È questo l’impegno che prendiamo davanti ai nostri fratelli giuliano-dalmati, che hanno ancora vivi nelle loro menti i ricordi delle violenze e delle privazioni patite. Nell’anno delle celebrazioni dei 1600 anni della fondazione di Venezia essere qui a ricordare questa giornata assume una valenza ancora più significativa per la nostra città: è l’occasione per ribadire il nostro legame di sangue, storia e cultura con quelle persone e con quelle terre, con l’impegno solenne di restare sempre vigili e memori”.

“Noi dell’Associazione Nazionale Venezia Giulia e Dalmazia – ha aggiunto Cuk – ringraziamo il Comune di Venezia, il sindaco Brugnaro e la presidente Damiano per questa collaborazione sempre più intensa ed efficace. Quest’anno vivremo in maniera diversa la ricorrenza, con molti eventi in streaming e tante celebrazioni in presenza fatte in maniera più intima, nel rispetto delle restrizioni vigenti.

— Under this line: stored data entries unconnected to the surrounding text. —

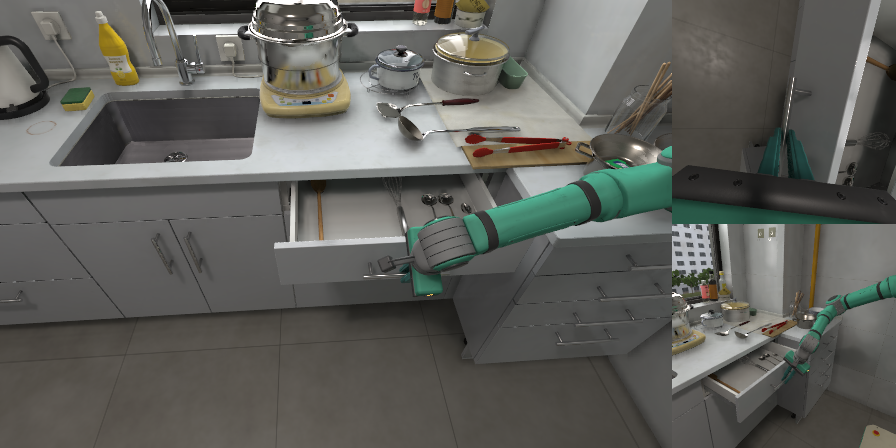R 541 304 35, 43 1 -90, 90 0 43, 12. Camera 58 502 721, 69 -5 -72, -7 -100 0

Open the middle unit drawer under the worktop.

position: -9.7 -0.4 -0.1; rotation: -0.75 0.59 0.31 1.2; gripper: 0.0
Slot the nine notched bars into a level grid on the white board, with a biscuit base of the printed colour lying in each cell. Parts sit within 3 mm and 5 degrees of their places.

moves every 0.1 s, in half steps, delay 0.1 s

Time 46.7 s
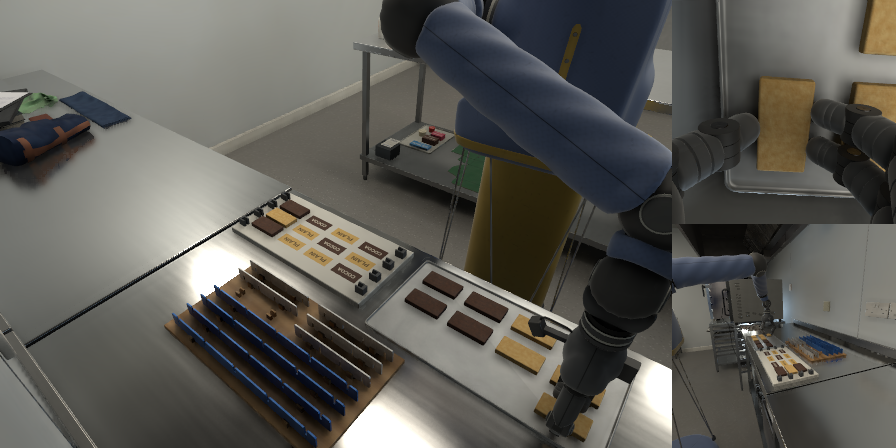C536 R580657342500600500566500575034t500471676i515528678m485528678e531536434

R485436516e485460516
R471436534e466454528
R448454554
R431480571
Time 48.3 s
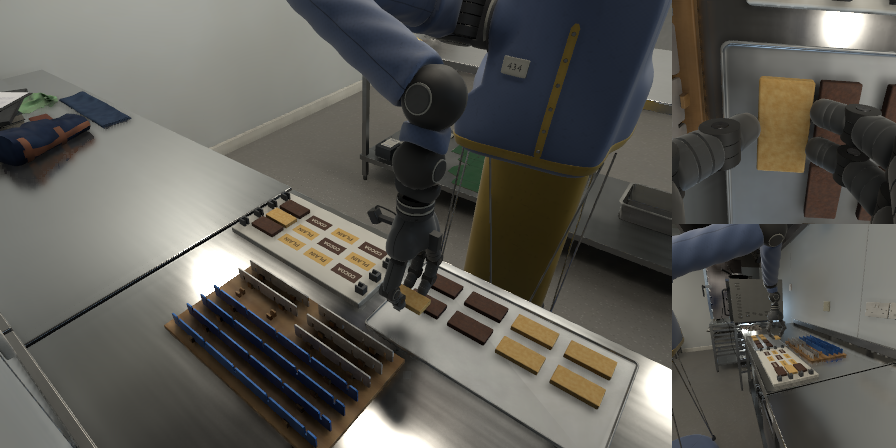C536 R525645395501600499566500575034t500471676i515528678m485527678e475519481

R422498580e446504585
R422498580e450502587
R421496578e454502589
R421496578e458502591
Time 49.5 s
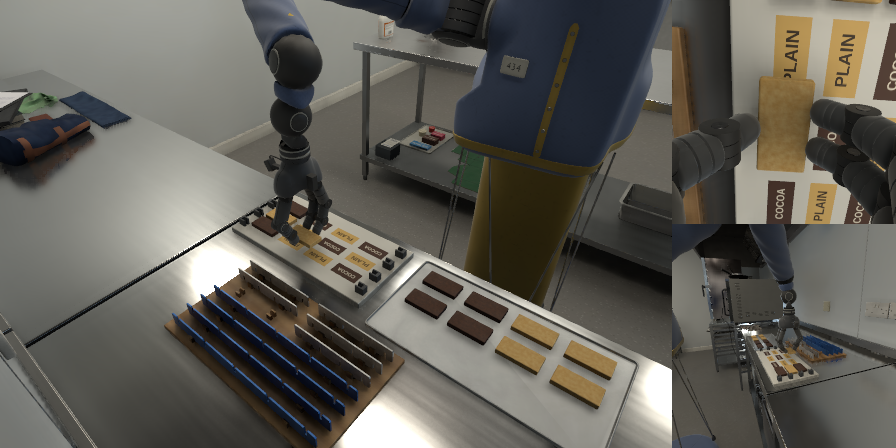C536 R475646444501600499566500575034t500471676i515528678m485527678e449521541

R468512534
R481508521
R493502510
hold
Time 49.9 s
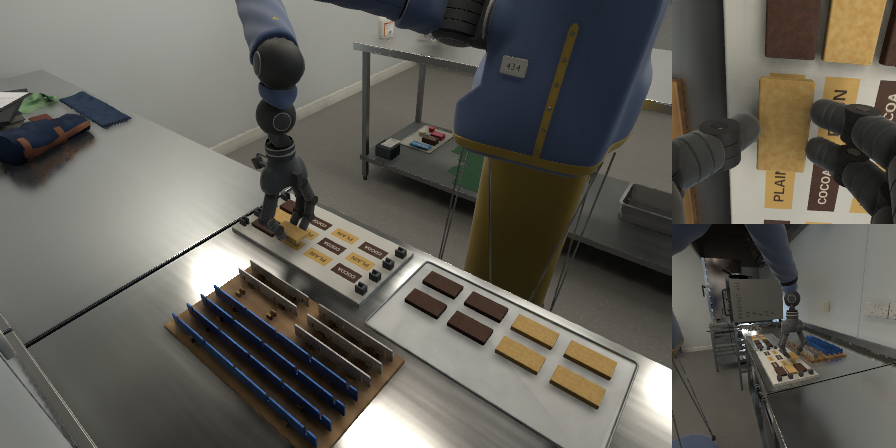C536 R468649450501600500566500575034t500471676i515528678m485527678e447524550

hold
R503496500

Ma questo non toglie nulla all’importanza di ricordare la tragedia delle Foibe e degli esuli. Una ricorrenza che, sulla base della legge 92 del 2004, riconsegna pagine di storia sulla complessa vicenda del confine orientale che erano state per troppo tempo dimenticate. A Venezia già nel 1984, ben prima della legge 92, venne intitolato, grazie all’interesse di Gaetano Zorzetto, un monumento nel cimitero di Mestre alle vittime dell’Istria, di Fiume e della Dalmazia. A testimonianza di una collaborazione pluridecennale che, sicuramente, andrà avanti nel tempo”.

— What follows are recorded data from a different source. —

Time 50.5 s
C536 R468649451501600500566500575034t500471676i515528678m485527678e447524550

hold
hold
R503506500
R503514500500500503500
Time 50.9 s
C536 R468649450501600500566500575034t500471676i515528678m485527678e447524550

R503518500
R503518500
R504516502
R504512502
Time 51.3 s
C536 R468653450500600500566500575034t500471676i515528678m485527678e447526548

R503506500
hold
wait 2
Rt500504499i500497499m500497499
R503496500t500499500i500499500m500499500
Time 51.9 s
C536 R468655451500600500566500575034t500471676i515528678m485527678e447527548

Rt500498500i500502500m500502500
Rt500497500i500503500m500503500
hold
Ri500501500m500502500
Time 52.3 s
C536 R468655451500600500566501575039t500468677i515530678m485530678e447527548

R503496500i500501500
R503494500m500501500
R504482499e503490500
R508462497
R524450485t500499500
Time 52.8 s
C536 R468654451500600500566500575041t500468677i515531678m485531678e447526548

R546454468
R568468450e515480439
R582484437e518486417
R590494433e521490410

“È con vivo piacere che ringraziamo il Comune di Venezia per aver dato a questo spettacolo la possibilità di poter essere replicato in streaming, vista l’impossibilità di viverlo dal vivo in teatro”, ha spiegato il regista Castelletti. “Giulia nasce con l’intento di provocare interesse su questioni complesse, come quella del confine orientale. Fatti che ci toccano da vicino, persone italiane che si sono trovate, in breve tempo, straniere là dove hanno sempre vissuto. Al centro dello spettacolo c’è il dramma della gente comune, che la guerra l’ha subita e persa e non l’ha voluta. E che oltre ad una guerra ha perso pezzi interi della propria esistenza. Oggi si parla di accoglienza, di popoli che provengono da altre culture, che arrivano nel nostro Paese. Gli esuli erano italiani che non hanno trovato accoglienza in Italia”.

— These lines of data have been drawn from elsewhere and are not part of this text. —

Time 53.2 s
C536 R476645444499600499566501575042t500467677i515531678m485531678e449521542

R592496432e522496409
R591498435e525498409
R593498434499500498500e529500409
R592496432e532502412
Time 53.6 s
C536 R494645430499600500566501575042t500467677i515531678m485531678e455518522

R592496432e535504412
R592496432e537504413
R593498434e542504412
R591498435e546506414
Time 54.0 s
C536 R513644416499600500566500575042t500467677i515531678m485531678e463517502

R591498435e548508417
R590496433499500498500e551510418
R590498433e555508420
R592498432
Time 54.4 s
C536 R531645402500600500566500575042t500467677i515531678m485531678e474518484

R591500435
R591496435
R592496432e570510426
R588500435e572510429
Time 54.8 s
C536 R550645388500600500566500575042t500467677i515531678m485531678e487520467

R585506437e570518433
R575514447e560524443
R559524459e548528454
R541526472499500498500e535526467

“Rivolgo un sincero ringraziamento ad Alessandro Cuk e al regista Andrea Castelletti e un caloroso saluto a quanti seguono queste iniziative da casa”, ha affermato la presidente Damiano. “Oggi l’Italia ricorda migliaia di connazionali che in quel tragico periodo storico, dal 1943 al 1947, subirono atrocità che seguivano un disegno di pulizia entica, culturale e politica perpetrato dalle milizie jugoslave. Bisogna tenera alta l’attenzione su una vicenda dolorosa e complessa, troppo a lungo trascurata che ha trovato legittimazione grazie alla legge 30 marzo 2004. Venezia, però, è sempre stata sensibile a questa pagina di storia, proponendo, anno dopo anno, sempre più numerosi momenti di approfondimento e riflessione. Eventi che si articolano per tutto il mese di febbraio e a volte si spingono anche a marzo e che coinvolgono tutto il territorio. La città di Venezia fa della memoria e del ricordo capisaldi di civiltà e rispetto verso chi ha difeso, fino alle estreme conseguenze, la propria dignità. Come istituzioni abbiamo la responsabilità civile di testimoniare e l’obbligo morale di trasmettere questa storia alle nuove generazioni. Con queste iniziative rivolgiamo alle vittime delle Foibe e dell’esilio il nostro sincero ricordo. Continuiamo a sanare questa ferita profonda nella nostra memoria e – ha concluso – nella nostra coscienza nazionale”.